MORO NÃO QUERIA MELINDRAR FHC

moro fhc

“Ah, não sei. Acho questionável pois melindra alguém cujo apoio é importante.” (Sérgio Moro, ao procurador Dallagnol, afirmando não querer que FHC fosse investigado, nem que fosse para fingir imparcialidade, pois “o apoio do tucano era importante”, em 13 de abril de 2017).

A revelação, pelo The Intercept, da parte 7 dos diálogos criminosos entre Sérgio Moro e os procuradores da Lava Jato comprovam que Fernando Henrique Cardoso foi blindado pela operação. O diálogo subterrâneo de Moro com Dallagnol expõe claramente o viés político pró-tucano e anti-petista que balizou toda a operação. Que agora, sem nenhuma dúvida e com todas as provas, podemos afirmar: operação criminosa, comandada por um juiz criminoso e forjada por procuradores criminosos. Tudo com apoio da mídia igualmente criminosa.
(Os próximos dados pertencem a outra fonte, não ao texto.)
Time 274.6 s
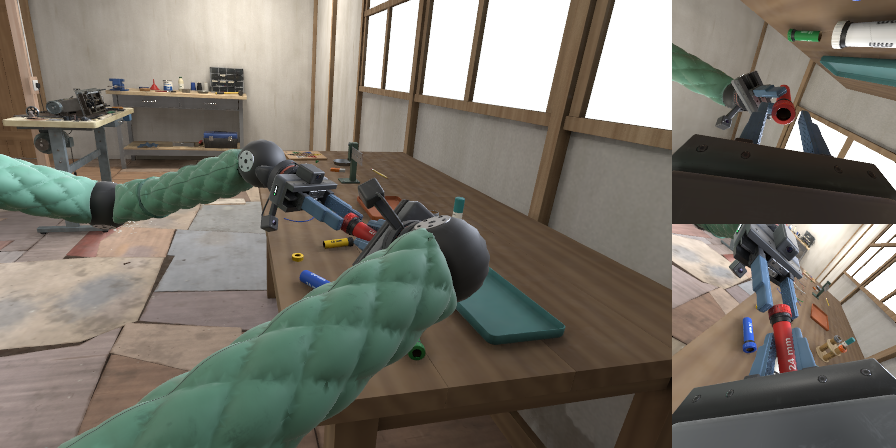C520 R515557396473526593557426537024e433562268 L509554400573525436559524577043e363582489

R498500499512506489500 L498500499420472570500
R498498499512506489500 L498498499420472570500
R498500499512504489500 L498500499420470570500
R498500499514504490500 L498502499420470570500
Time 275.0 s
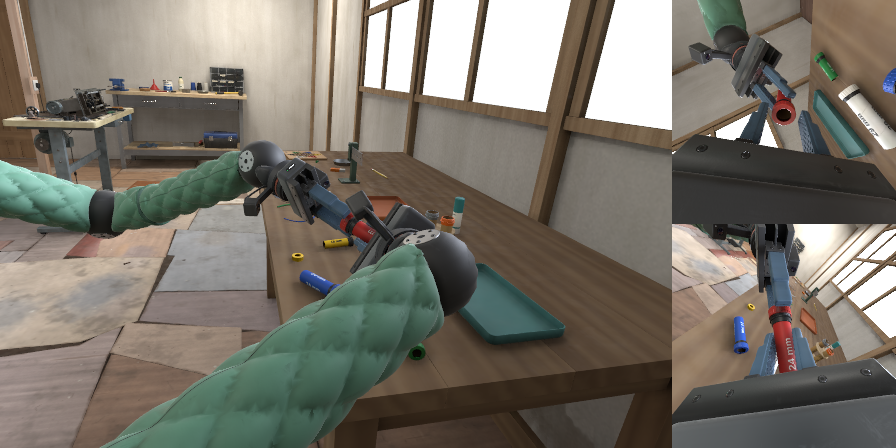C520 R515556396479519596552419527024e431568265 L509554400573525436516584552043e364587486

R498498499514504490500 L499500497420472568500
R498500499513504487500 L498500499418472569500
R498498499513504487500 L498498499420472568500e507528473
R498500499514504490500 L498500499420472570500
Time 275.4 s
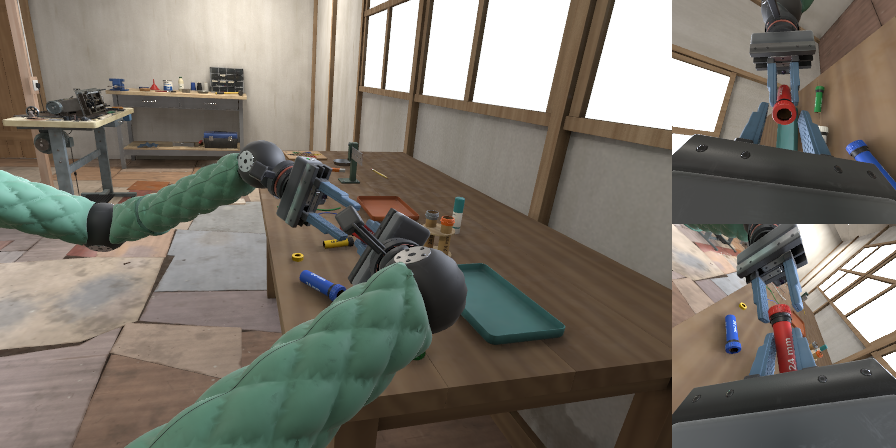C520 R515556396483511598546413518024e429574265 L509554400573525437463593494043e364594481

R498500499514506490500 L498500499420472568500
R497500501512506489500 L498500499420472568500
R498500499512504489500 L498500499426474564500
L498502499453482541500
Deltan Dallagnol, que na verdade não agiu como procurador e sim como subalterno do juiz-acusador Sérgio Moro, afirma com todas as letras que o envio da denúncia contra FHC tinha apenas o propósito de fingir imparcialidade, para enganar a opinião pública e passar a falsa impressão de que a Lava Jato não fazia seletividade política. Era só para arrefecer os ânimos e a revolta dos críticos da operação, que sempre evidenciou um viés político-partidário. Seria tudo de “mentirinha”. Mas Moro era tão defensor de FHC, que não queria que seu aliado político, de quem o apoio era importante, fosse melindrado. Não obstante o fato de Moro não querer “melindrar” seu aliado FHC, conversas entre procuradores mostraram que eles próprios desistiram de investigar o cardeal tucano quando perceberam que as provas iriam favorecer a defesa de Lula. Revoltante e repugnante sob todos os aspectos.
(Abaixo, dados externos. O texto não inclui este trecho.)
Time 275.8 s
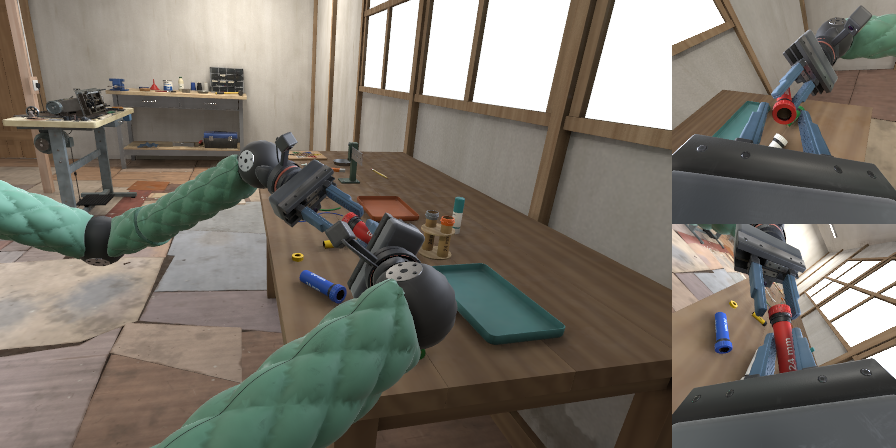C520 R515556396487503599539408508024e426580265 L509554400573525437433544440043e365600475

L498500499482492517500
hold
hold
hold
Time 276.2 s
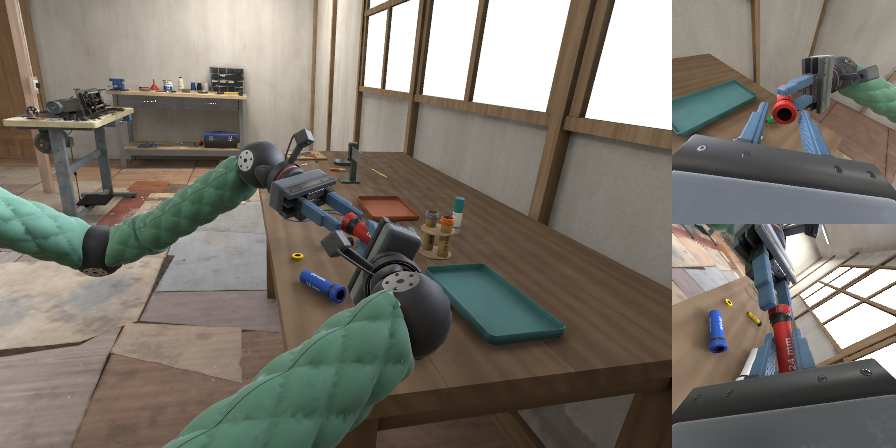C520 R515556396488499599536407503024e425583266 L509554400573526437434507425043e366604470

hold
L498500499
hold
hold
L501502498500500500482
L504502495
O lodaçal da Lava Jato revelado pelo The Intercept está estilhaçando as máscaras moralistas fabricadas pela mídia golpista e igualmente criminosa. Moro, Dallagnol e a força-tarefa serviçal do juiz que, de fato, era coordenador, conspirador e acusador na operação agiram com seletividade. Com viés político. Com deslavada parcialidade.
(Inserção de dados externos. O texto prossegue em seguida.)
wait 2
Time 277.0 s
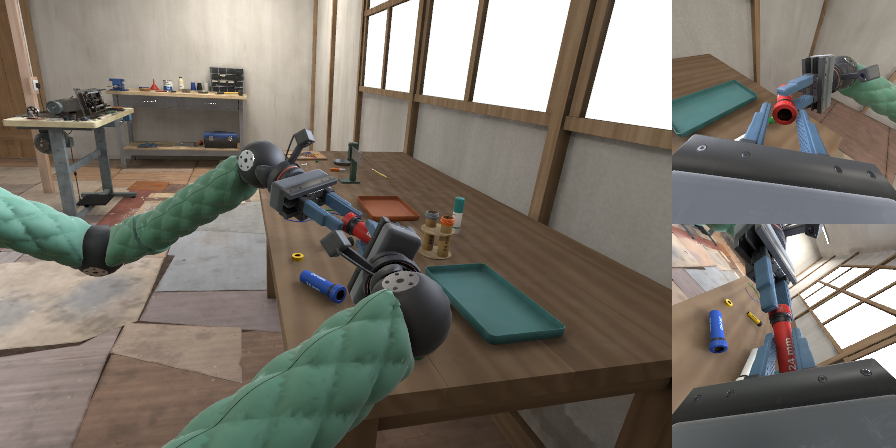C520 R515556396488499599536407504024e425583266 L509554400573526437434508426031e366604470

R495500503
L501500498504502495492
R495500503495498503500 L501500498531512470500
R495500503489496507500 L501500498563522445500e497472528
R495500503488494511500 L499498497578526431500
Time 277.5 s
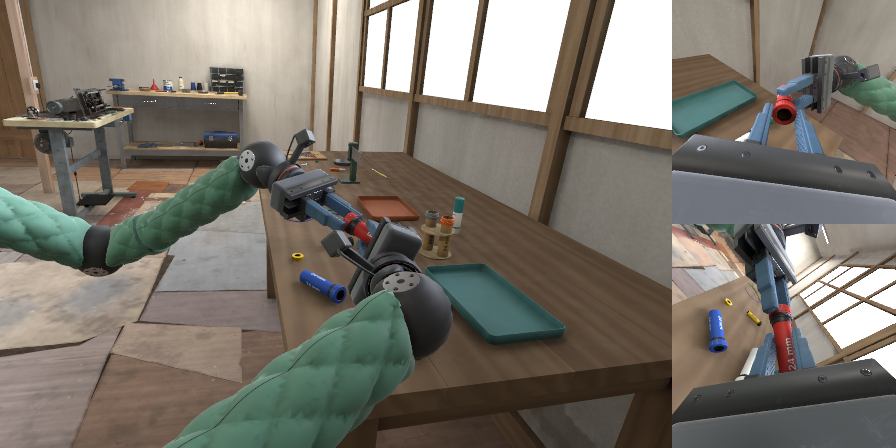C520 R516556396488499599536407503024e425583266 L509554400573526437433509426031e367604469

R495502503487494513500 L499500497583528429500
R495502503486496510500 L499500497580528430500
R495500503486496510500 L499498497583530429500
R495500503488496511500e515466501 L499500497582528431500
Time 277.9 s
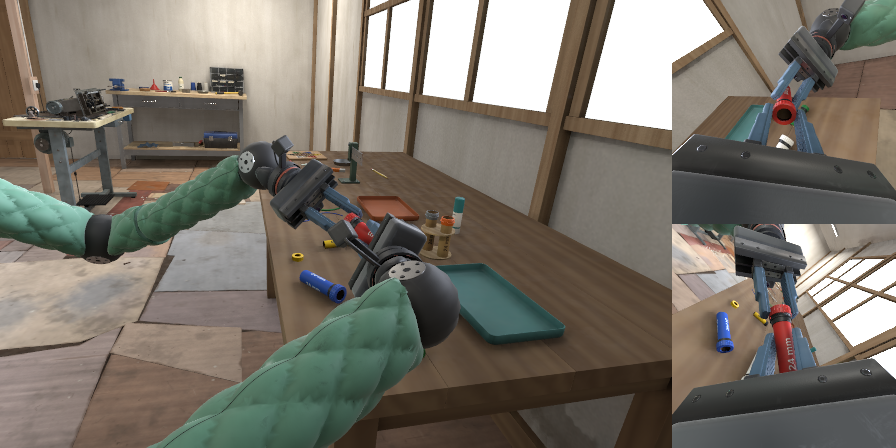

Caiu a máscara de que a Lava Jato não tinha partido político. Ela desde sempre foi tucana. A blindagem e consequente impunidade de FHC e do tucanato como um todo sempre foram claras. Aquela balela que as hoje viúvas do Moro repetiam – “sem foro, com Moro” – jamais se aplicaria a Fernando Henrique Cardoso, de quem o juiz fraudador declarou ser importante ter o apoio. E hoje isso está mais do que provado.

Moro, Dallagnol e todos os procuradores da operação fraudulenta devem muitas explicações. Está marcada para hoje a ida do ex-herói da “República de Curitiba”, agora afogado na lama, ao Senado. E é bom ele já ir sabendo que o Ratinho não vai estar lá para lhe entrevistar.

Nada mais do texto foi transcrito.